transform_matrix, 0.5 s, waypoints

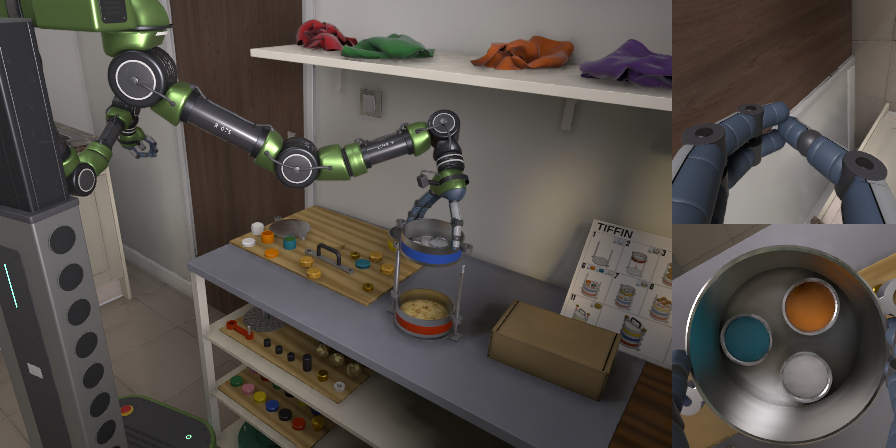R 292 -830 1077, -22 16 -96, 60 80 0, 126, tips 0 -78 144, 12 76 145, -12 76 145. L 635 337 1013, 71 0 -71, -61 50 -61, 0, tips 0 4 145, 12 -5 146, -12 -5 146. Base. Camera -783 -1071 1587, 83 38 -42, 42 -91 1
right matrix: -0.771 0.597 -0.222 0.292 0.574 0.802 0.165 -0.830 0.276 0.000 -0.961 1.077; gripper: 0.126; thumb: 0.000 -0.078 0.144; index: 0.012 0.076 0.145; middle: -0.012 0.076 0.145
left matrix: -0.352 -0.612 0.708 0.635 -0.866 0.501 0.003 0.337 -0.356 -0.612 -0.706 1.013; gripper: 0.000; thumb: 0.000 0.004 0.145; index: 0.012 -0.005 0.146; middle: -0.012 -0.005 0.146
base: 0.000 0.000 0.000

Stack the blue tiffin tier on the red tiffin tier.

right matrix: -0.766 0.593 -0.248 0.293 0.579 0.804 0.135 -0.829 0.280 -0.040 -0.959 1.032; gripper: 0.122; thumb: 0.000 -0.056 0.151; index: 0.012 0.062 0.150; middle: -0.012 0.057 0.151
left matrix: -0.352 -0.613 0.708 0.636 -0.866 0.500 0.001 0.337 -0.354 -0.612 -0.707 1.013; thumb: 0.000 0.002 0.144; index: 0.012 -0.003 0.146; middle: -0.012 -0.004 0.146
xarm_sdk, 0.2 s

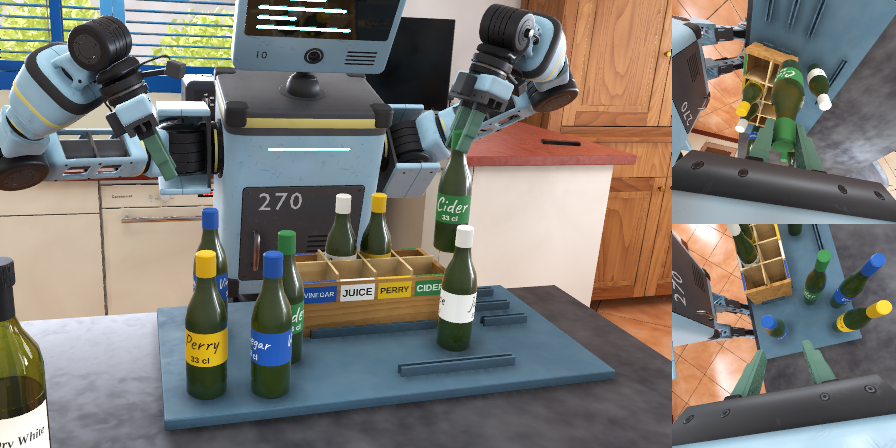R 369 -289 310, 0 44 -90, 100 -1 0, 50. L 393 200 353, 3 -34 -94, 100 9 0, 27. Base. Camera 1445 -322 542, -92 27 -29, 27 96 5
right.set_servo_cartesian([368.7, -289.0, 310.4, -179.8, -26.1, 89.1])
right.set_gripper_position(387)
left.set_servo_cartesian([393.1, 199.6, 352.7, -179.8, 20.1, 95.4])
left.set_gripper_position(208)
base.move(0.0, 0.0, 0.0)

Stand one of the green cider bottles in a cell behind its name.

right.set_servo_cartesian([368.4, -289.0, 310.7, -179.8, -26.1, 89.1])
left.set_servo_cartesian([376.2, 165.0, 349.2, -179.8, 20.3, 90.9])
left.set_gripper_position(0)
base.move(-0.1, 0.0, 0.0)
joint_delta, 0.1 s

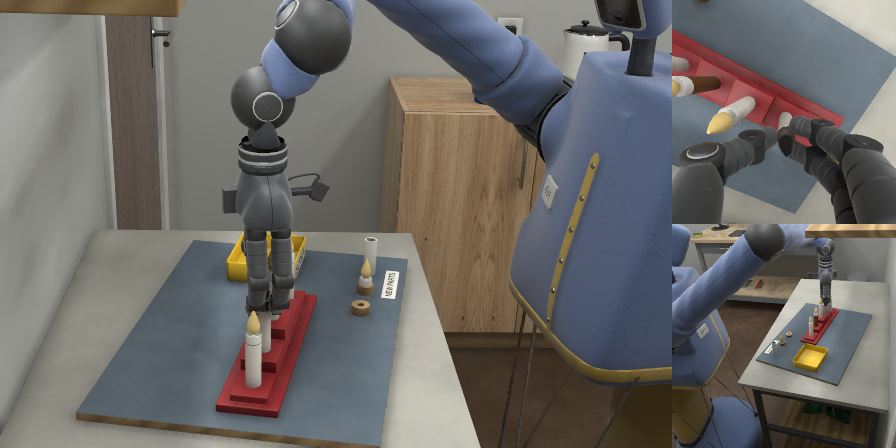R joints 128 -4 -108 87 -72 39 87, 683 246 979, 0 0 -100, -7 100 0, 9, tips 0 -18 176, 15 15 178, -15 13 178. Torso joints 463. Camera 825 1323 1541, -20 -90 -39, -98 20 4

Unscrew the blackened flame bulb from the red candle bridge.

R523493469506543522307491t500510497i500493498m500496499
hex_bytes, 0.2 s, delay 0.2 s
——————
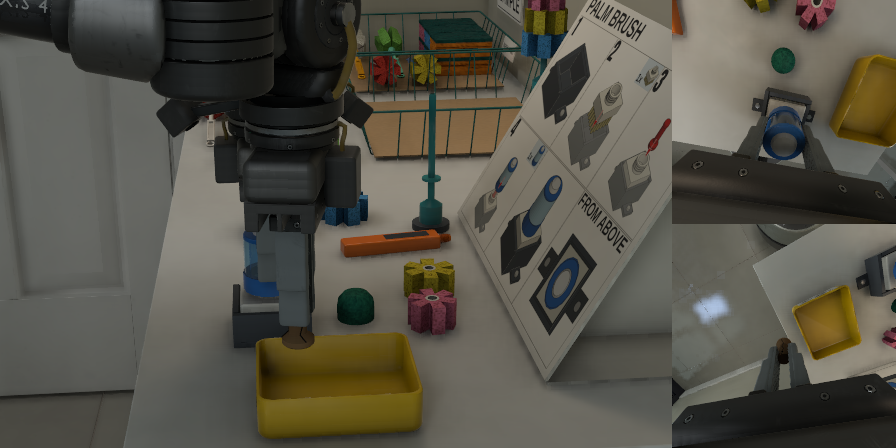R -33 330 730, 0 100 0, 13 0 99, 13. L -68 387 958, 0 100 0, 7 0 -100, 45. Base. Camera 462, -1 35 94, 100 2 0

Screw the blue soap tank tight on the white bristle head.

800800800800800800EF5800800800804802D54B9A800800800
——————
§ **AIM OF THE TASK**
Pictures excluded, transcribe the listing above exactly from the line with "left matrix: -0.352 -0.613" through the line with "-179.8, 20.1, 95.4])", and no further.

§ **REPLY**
left matrix: -0.352 -0.613 0.708 0.636 -0.866 0.500 0.001 0.337 -0.354 -0.612 -0.707 1.013; thumb: 0.000 0.002 0.144; index: 0.012 -0.003 0.146; middle: -0.012 -0.004 0.146
xarm_sdk, 0.2 s

R 369 -289 310, 0 44 -90, 100 -1 0, 50. L 393 200 353, 3 -34 -94, 100 9 0, 27. Base. Camera 1445 -322 542, -92 27 -29, 27 96 5
right.set_servo_cartesian([368.7, -289.0, 310.4, -179.8, -26.1, 89.1])
right.set_gripper_position(387)
left.set_servo_cartesian([393.1, 199.6, 352.7, -179.8, 20.1, 95.4])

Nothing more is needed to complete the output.